If you haven’t done so already, now would be a good time to complete the code for the make_db_hash_table function. Then you can try building a chaining hash table with the database data. See 4.3 below.
4.3 Processing Camera Sightings
Your task here is to complete the process_camera_stream function. The process_camera_stream function takes a database list and a sighted list, followed by the size of the table to use for the database and the size of the table to use for storing the timestamps of sighted flagged vehicles. The process_camera_stream function should return a tuple containing the resulting database table and the resulting sighted flagged vehicles table. The database table should be a LinearHashTable and the results table should be a
ChainingHashTable.
The database table is generated by going through all the (plate,flag) pairs in the database list and adding/storing them to the database table. You should complete the make_db_hash_table function and use it for doing this. You should test building database tables with both Linear Probing and Chaining hash tables. Expected output for each is given in the files prefixed with expected_db_linear_ and expected_db_chaining_. Have a look at a few of those files, in the test_data folder, to see what the resulting database tables look like.

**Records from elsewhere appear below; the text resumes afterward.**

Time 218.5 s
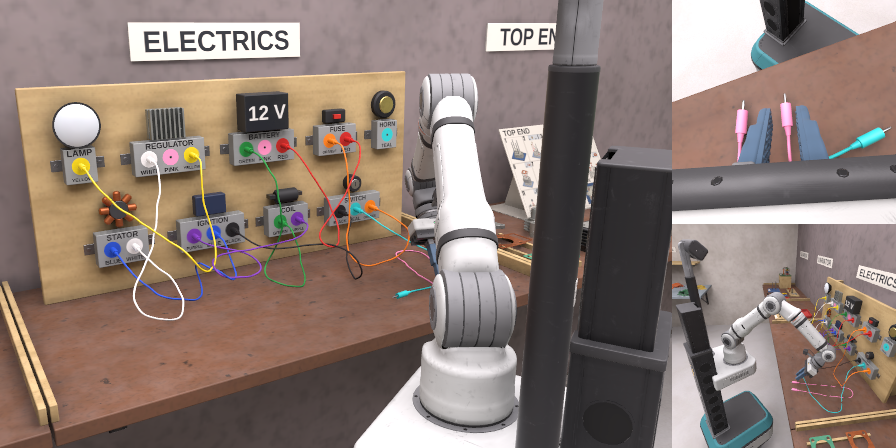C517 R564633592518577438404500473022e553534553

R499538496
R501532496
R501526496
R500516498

The results table is generated by going through all the plates in the sighted list and recording the time stamp for each plate that has a flag in the database (the contents of the flag doesn’t matter, just the fact that it has one). If you think of the results table as a dictionary then the keys are plates and the value associated with each key will be a list of time stamps.
The example results table output files should give you a good idea of what the final results tables should look like. The contents of one of these files is given below.

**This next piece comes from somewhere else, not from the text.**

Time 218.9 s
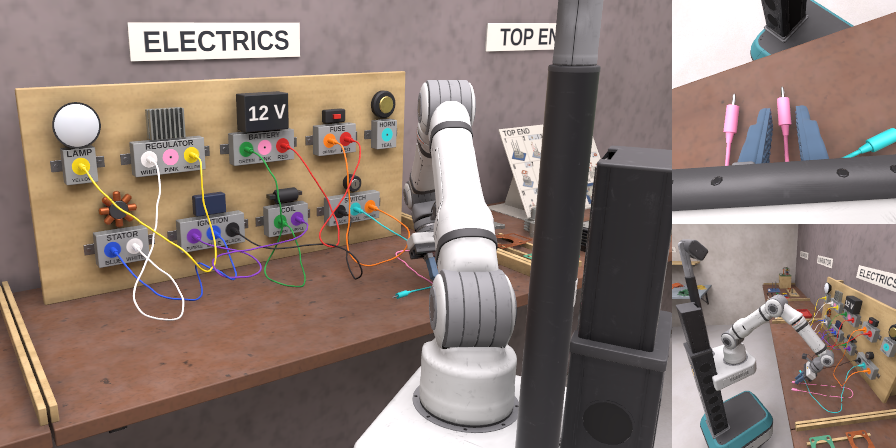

4.3.1 Expected output files
For this task the expected results table files have the obvious prefix (expected_results_table) followed by the following values:
{n_db}[s]-{n_sighted}-{n_flagged_stamps}-{seed}-{db_table_size}-{results_table_size}
For example expected_results_table_10s-10000-10-a-20-5.txt gives the expected results table when using the input from the 10s-10000-10 file with a database table of size 20 and a results table of size 5. Notice that each slot contains a list of tuples of the form (plate, time_stamp_list).
Chaining Hash Table:
0- [('BI7323', ['2017-05-22T16:54:23', '2017-05-23T10:33:45', '2017-05-25T12:34:24'])]
1- []
2- [('KA2801', ['2017-05-22T15:24:38', '2017-05-23T06:13:42'])]

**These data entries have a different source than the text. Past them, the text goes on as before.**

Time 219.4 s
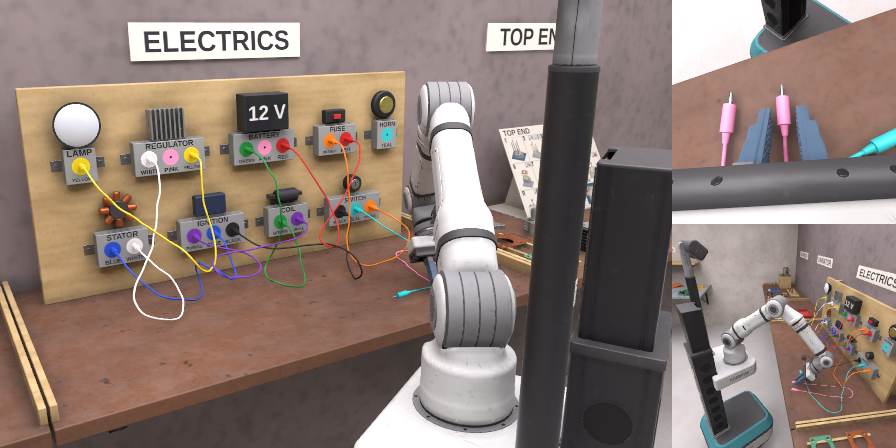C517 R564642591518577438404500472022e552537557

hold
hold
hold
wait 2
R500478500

3- [('TQ5014', ['2017-05-23T11:03:17']), ('JI6816', ['2017-05-24T16:00:52'])]
4- [('HT9954', ['2017-05-22T19:51:16', '2017-05-23T21:16:52', '2017-05-25T00:39:27'])]
4.4 General Hash Table questions [10 marks]
Once you have all your code working and have had some time to experiment with various test data files. You can answer a few short answer questions about hash tables and hashing. You will need to provide answers in the appropriate text boxes in the submission quiz. The questions you will need to answer are list below.
• The hash function we have been using meets the requirements of a “good” hash function. What are these requirements?
• A linear hash table seems to perform poorly when the table has a high load factor. Why might this be?
• What happens when the linear probing hash table has a load factor greater than one? And what happens when the chaining hash table has a load factor greater than one?
• When deciding on the size of a hash table, what trade-offs are we forced to make?
• Chaining and linear probing are both methods to handle collisions in a hash table. What other methods are there?
5 Updatesandclarifications
Please keep an eye on the new forums for any updates or clarifications that might come out during the course of the assignment.
[1] There will soon be an update to Windoze 10 that finally gives Notepad the ability to deal with line endings properly, like every other text editor on the planet. Yay!